Support

June 27, 2016 at 8:42 am

If using WP-Engine, you will NOT be able to use event espresso because they explicitly restrict sessions due to security vulnerabilities and state that you need to use javascript instead.

EVENTESPRESSO TEAM: Please revise your code and make this more secure. Thank you. For now, I’ve purchased something that is completely useless to me due to the lack of security measures taken during development.

Here’s their response to this issue:

https://wpengine.com/support/cookies-and-php-sessions/?utm_source=portal&utm_medium=support&utm_campaign=caching-issues

COOKIES AND PHP SESSIONS

On this page: This article explains in-depth how PHP sessions and cookies work on the WP Engine platform. Cookies and PHP session variables are used by many plugins and themes for WordPress.

Tags: cookies, php

Updated: April 26th, 2016

Cookies and PHP $_SESSION variables are used by many plugins and themes for WordPress. While we don’t currently prevent cookies or sessions, they may not work as you expect on our servers.

Caching

WP Engine implements Page caching as a primary method of speeding up the sites that we host. Here’s a rough overview of how page caching works:

Visitor 1 views your site.
The server receives the request
The server sends the request to WordPress
WordPress executes the Core PHP code, as well as the PHP code in the site’s plugins and theme
The HTML that is created by the PHP code is captured by the server, and cached (saved)
The HTML is served to Visitor 1
Visitor 2 views your site
The server receives the request
The server sends Visitor 2 the cached HTML, instead of sending the request to WordPress
When a visitor is served a cached version of the site, then the PHP code is not executed. This means that any PHP code that looks for cookies or handles session variables will not work, simply because it is not running.

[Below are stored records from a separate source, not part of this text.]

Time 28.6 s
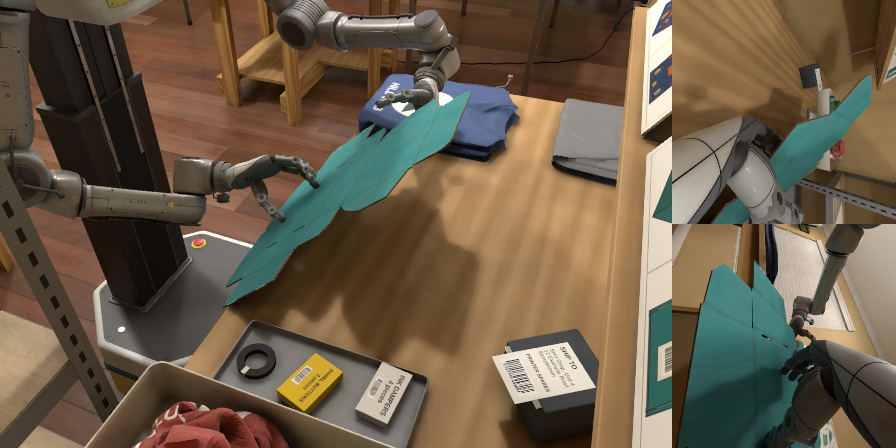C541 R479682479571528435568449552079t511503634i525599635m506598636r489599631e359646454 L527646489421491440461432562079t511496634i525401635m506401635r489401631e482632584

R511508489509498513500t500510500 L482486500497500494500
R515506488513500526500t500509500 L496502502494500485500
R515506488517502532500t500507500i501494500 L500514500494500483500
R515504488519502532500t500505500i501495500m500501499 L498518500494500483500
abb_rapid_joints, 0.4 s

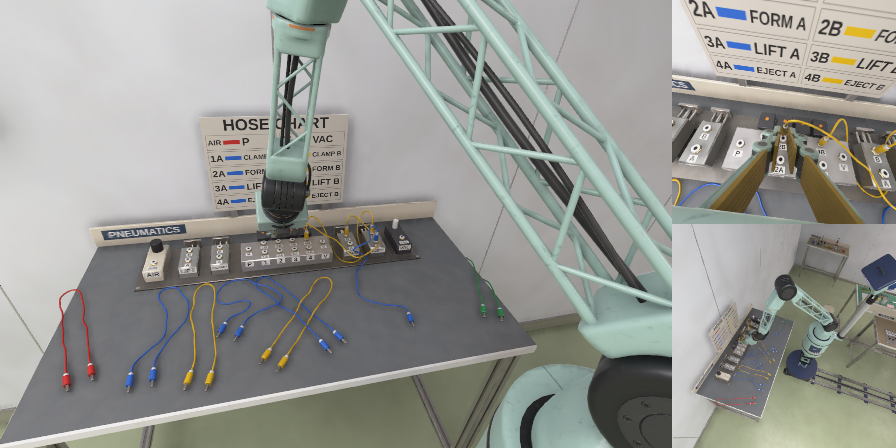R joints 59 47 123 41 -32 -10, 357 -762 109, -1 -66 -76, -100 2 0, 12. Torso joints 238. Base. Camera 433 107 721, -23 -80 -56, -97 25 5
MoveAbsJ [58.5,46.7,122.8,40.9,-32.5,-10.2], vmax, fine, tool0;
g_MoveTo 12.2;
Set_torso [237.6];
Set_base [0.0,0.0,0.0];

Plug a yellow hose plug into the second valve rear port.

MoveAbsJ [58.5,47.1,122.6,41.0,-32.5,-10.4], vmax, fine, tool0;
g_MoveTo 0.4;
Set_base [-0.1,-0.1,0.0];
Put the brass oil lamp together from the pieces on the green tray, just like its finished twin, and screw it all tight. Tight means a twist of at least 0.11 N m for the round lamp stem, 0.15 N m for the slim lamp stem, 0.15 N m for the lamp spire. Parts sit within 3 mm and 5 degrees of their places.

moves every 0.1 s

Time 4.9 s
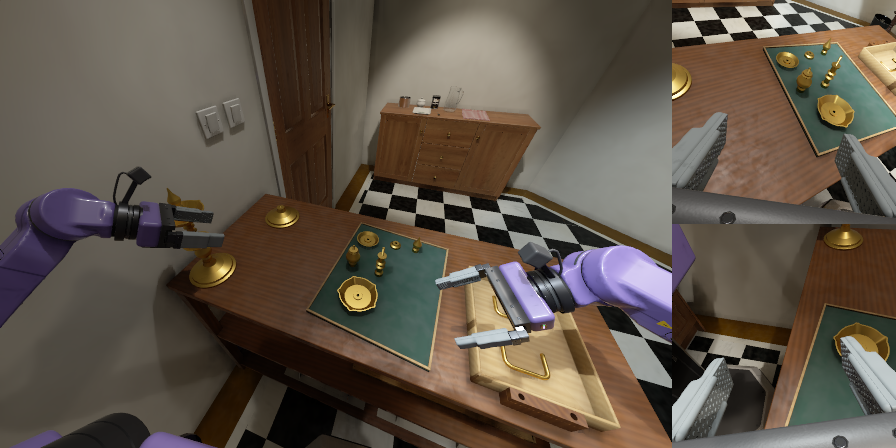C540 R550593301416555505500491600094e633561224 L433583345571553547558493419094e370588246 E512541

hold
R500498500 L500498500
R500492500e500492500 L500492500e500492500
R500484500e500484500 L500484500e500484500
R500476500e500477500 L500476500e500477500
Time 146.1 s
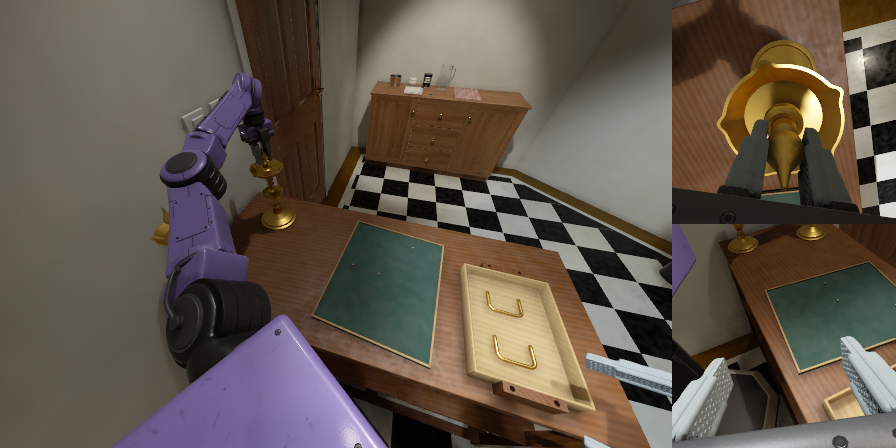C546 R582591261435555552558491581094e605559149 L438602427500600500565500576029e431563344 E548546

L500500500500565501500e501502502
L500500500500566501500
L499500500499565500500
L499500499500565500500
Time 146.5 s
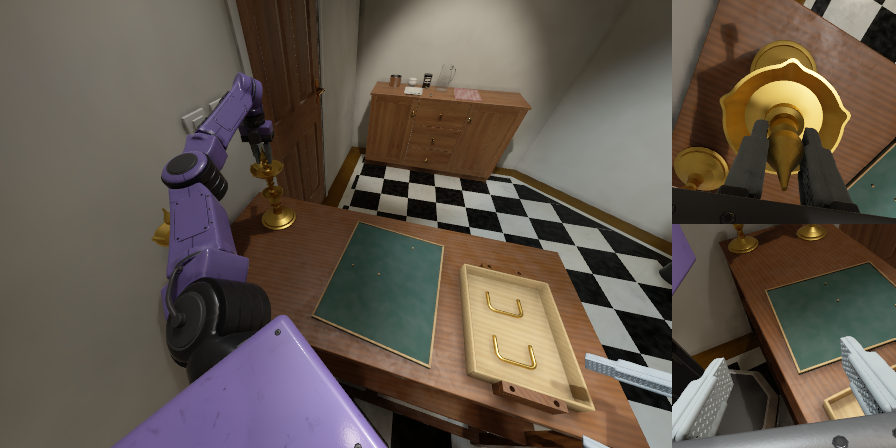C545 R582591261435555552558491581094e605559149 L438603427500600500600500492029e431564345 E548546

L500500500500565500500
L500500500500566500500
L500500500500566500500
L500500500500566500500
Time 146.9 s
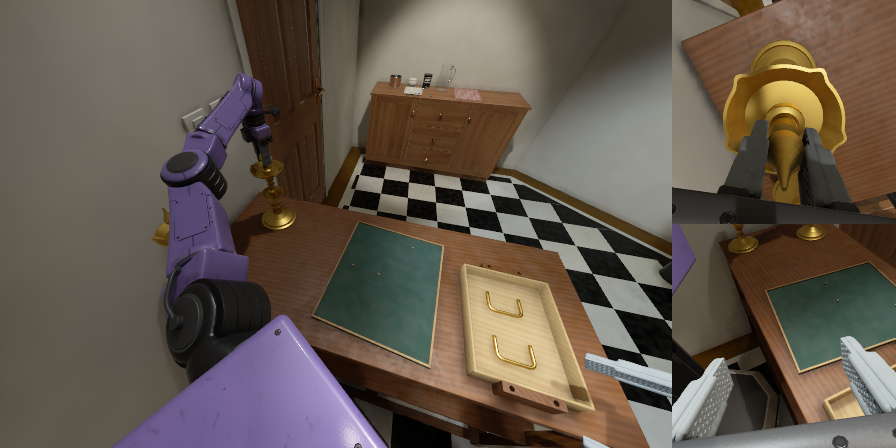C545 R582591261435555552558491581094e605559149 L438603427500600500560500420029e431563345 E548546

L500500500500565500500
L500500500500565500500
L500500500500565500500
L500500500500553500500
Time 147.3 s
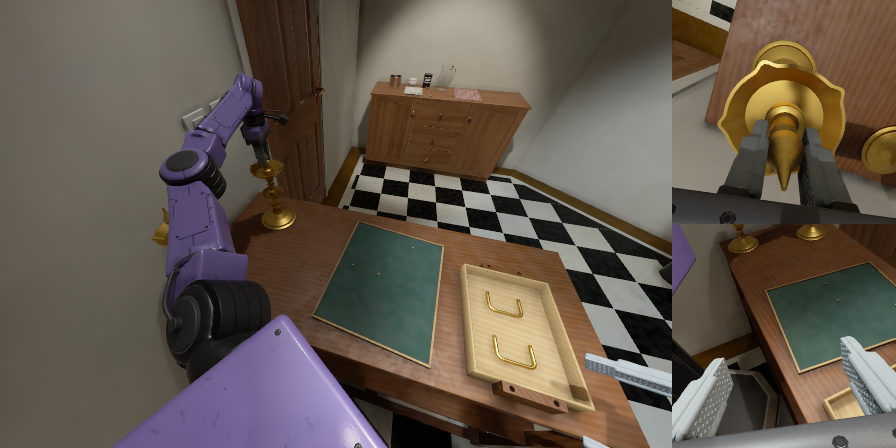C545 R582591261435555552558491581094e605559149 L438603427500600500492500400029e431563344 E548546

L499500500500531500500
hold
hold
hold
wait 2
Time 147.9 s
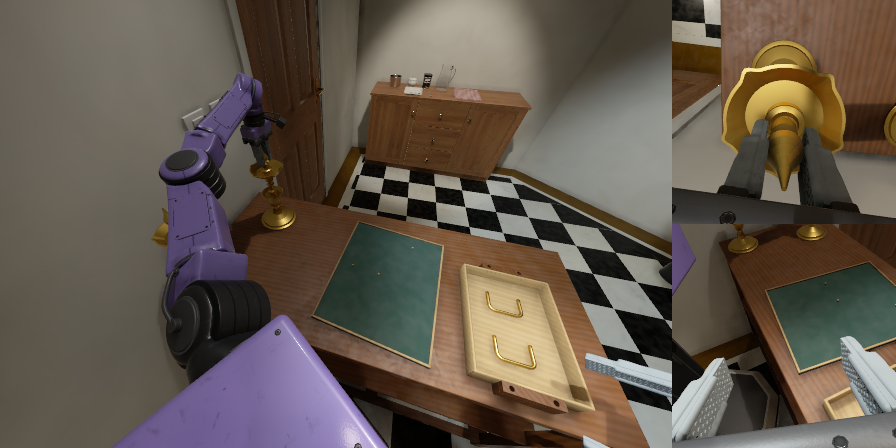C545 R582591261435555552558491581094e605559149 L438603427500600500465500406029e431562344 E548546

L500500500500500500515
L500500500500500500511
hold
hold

There are certain special cases, where caching is disabled. One such case is when the website visitor logs into WordPress. WordPress sets cookies related to that login, and our system is set up to recognize those WordPress login cookies. When those cookies are found and are valid, then page caching is disabled.

Another special case where caching needs to be disabled is for eCommerce sites. Sections of the site, such as product pages, the cart, and the checkout page, need to be un-cached for all visitors. Because these settings can vary from site to site, we currently require you to open a 24/7 Live Chat, which you can do from within your User Portal.

Cookies

Cookies can still be used with page caching. However, they need to be handled predominantly with Javascript instead of PHP. If you try to use PHP to read cookies, it will likely only display an empty cookie array.

This does not mean that you cannot use PHP at all with cookies. If you want to use PHP, then you will need to use Ajax to make requests to the server and run PHP code. WordPress has native support for Ajax functionality, and also makes that functionality extensible. For more information on using Ajax with WordPress, see the Codex entries for Ajax and Ajax in Plugins.

PHP Sessions

We do not currently recommend using $_SESSION variables at all. This is for a number of reasons:

While WordPress itself supports the use of $_SESSION, WordPress is stateless and does not natively use $_SESSION. The proper way to work with WordPress is using cookies.
There are a number of security concerns when using $_SESSION.:
Session Poisoning
The attacker first visits the victim’s page, and e.g. logs on.
Attacker then uploads a PHP script to his account, and has it display context of $_SESSION (set by victim script).
Attacker determines which variable needs to be changed, uploads a script which sets this variable, executes it.
Attacker visits victim pages to see if anticipated exploit worked.
This attack only requires that victim and attacker share the same PHP server. The attack is not dependent on victim and attacker having the same virtual hostname, as it is trivial for attacker to move the session identifier cookie from one cookie domain to another.
Session Fixation (on shared servers)
For more information, see these two links:
http://phpsec.org/projects/guide/4.html
http://phpsec.org/projects/guide/5.html
Session ID Hijacking (on shared servers)
Session ID hijacking can be a problem with PHP Websites. The PHP session tracking component uses a unique ID for each user’s session, but if this ID is known to another user, that person can hijack the user’s session and see information that should be confidential. Session ID hijacking cannot completely be prevented; you should know the risks so you can mitigate them.
Depending on what plan you’re on with us, your site may run on a shared Web server. Be aware that any session variables can easily be viewed by any other users on the same server. Generally, the best way to mitigate this vulnerability by storing all sensitive data in a database record that’s keyed to the session ID rather than as a session variable. Non-sensitive data can be stored in cookies.
For our customers who are set up on clusters, we would have to completely change how our load balancers work, just to make sure that $_SESSION variables were available between different servers.
As mentioned before, Sessions generally aren’t compatible with page caching, because the arguments at the end of the URL that carry $_SESSION information are dropped. This means that if you (or your users) are logged into WordPress, Sessions will likely work as expected. Otherwise, Session data will appear to be empty.